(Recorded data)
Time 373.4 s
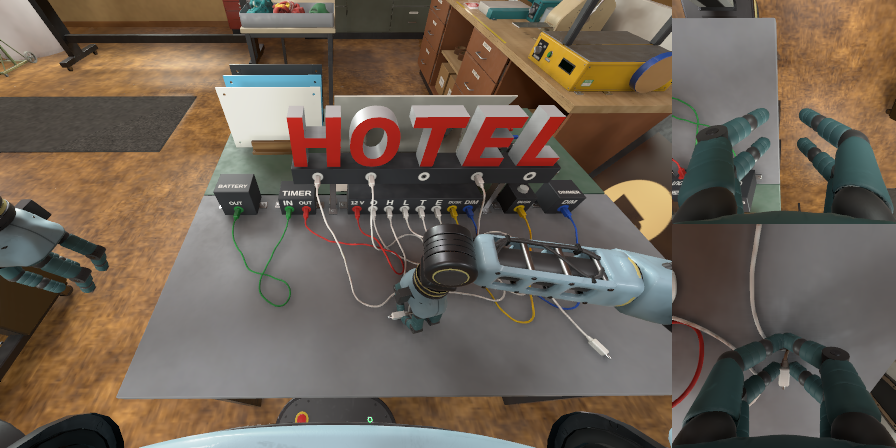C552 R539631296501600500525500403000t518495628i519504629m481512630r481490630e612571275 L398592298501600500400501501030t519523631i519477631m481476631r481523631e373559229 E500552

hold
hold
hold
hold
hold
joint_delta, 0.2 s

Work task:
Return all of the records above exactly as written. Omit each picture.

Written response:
Time 373.4 s
C552 R539631296501600500525500403000t518495628i519504629m481512630r481490630e612571275 L398592298501600500400501501030t519523631i519477631m481476631r481523631e373559229 E500552

hold
hold
hold
hold
hold
joint_delta, 0.2 s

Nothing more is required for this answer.